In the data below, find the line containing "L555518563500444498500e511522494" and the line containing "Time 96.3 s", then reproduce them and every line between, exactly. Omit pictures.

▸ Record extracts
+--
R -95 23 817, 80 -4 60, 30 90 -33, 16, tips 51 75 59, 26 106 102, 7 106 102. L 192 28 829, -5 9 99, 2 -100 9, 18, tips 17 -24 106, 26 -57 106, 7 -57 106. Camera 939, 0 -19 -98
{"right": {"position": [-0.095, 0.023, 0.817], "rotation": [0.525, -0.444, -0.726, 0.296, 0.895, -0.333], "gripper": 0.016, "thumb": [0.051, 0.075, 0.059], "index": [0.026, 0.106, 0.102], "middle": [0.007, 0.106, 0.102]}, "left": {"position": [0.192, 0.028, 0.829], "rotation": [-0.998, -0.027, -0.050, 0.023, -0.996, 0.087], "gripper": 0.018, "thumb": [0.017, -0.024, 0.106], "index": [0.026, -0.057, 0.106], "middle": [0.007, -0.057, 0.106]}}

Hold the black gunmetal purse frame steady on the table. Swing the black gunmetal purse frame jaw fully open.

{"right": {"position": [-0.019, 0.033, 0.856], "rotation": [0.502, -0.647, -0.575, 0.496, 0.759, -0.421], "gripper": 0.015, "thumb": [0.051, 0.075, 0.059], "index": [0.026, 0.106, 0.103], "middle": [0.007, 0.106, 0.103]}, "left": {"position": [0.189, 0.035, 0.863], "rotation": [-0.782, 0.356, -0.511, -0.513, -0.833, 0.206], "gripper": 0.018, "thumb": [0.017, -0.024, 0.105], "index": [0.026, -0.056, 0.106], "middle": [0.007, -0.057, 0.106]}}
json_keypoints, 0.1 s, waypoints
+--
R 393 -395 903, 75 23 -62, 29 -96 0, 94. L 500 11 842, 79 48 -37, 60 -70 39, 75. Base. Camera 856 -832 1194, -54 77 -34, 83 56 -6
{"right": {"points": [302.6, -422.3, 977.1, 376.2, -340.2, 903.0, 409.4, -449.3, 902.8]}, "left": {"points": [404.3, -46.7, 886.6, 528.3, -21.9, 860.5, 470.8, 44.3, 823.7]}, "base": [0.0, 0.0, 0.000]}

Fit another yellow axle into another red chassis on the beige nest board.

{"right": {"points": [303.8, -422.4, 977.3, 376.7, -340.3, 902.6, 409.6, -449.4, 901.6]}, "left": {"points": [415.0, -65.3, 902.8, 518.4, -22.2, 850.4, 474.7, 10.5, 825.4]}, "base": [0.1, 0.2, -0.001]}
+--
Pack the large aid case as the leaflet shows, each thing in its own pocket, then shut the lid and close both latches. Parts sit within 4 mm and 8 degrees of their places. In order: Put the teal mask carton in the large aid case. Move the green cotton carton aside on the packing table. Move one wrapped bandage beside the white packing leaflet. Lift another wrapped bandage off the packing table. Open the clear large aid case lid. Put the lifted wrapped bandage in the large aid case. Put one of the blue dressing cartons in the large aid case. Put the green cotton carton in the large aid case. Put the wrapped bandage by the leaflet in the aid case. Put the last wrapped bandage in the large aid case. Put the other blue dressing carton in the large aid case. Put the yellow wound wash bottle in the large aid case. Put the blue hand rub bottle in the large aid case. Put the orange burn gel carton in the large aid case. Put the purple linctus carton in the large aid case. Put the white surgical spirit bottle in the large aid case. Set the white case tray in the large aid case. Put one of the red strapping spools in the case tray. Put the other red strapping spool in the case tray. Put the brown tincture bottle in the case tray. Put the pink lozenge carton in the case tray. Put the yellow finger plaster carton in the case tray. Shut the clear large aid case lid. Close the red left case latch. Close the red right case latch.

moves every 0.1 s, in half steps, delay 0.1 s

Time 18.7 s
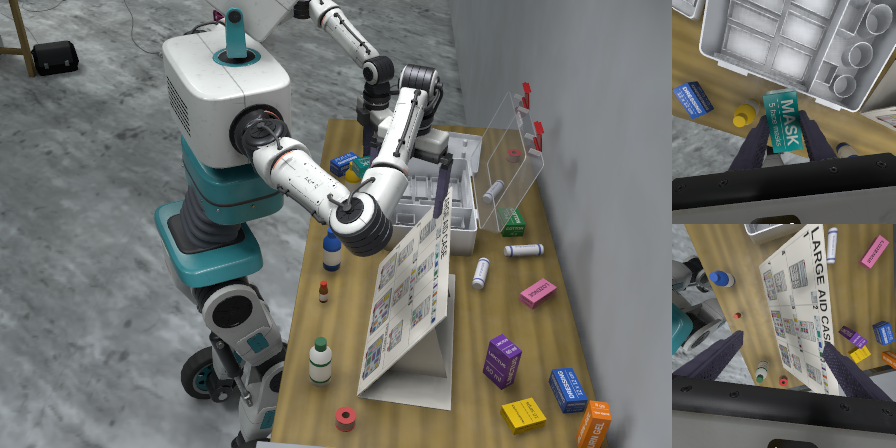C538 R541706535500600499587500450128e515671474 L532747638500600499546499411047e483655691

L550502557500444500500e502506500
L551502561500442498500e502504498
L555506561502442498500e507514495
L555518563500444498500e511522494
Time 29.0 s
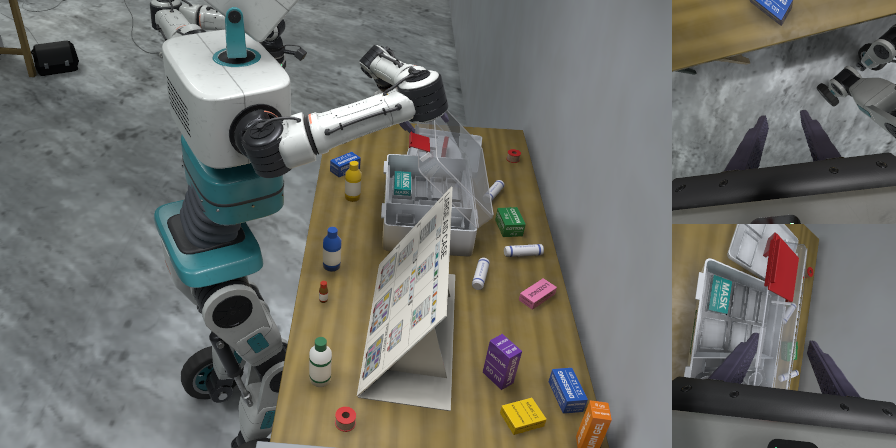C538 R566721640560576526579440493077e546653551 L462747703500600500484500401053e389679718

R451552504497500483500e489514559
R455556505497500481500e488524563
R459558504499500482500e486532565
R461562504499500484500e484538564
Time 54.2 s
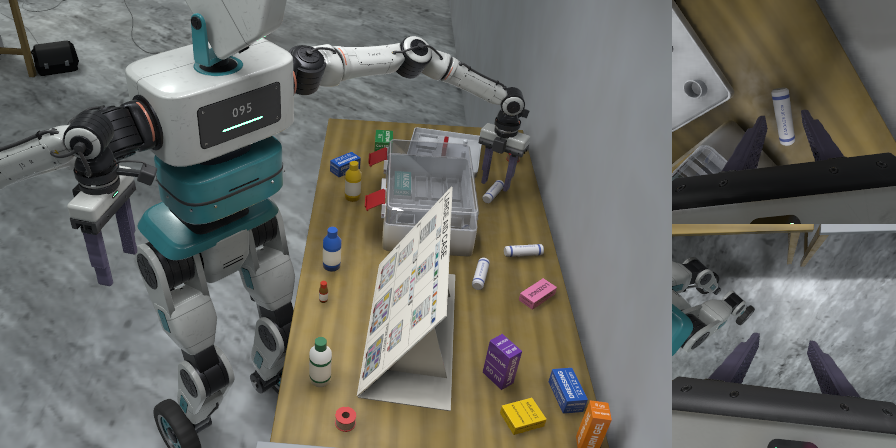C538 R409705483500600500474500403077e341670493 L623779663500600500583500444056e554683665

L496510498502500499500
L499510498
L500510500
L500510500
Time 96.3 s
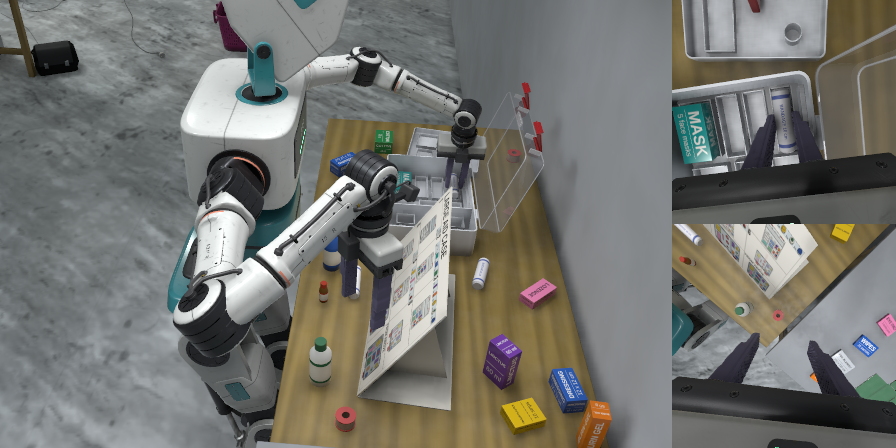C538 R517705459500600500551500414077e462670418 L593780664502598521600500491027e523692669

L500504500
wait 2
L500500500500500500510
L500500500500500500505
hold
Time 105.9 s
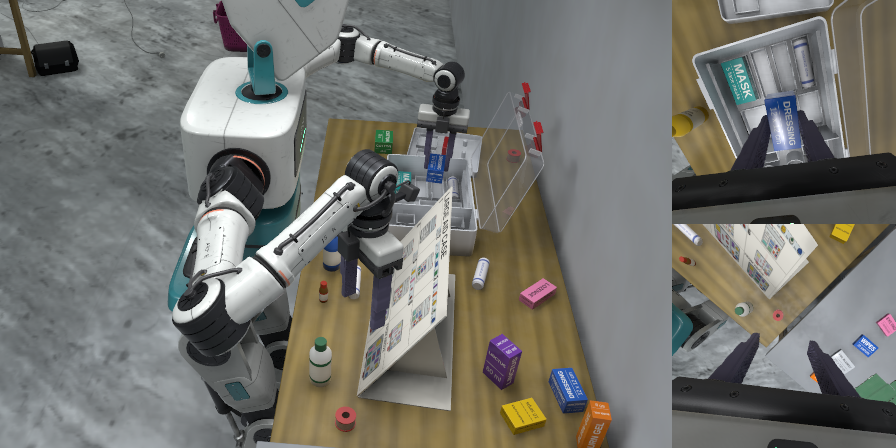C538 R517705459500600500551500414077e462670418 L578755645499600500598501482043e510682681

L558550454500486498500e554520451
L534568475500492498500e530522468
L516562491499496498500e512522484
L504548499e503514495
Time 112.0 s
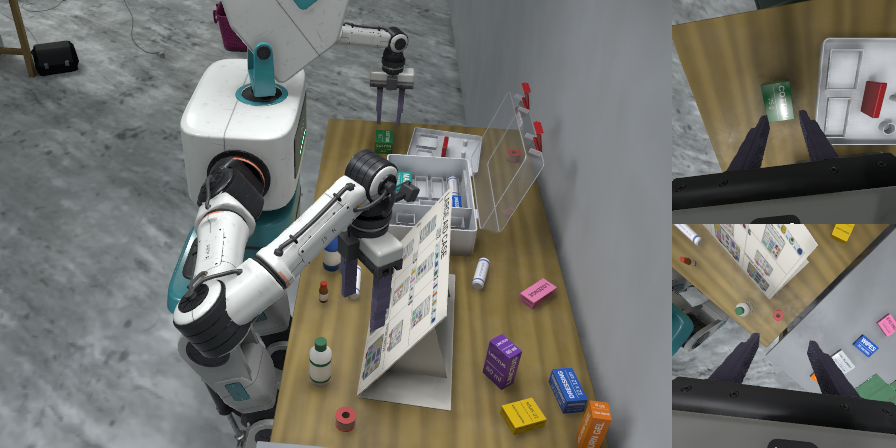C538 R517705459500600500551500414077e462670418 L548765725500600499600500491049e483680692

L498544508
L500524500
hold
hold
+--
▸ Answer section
L555518563500444498500e511522494
Time 29.0 s
C538 R566721640560576526579440493077e546653551 L462747703500600500484500401053e389679718

R451552504497500483500e489514559
R455556505497500481500e488524563
R459558504499500482500e486532565
R461562504499500484500e484538564
Time 54.2 s
C538 R409705483500600500474500403077e341670493 L623779663500600500583500444056e554683665

L496510498502500499500
L499510498
L500510500
L500510500
Time 96.3 s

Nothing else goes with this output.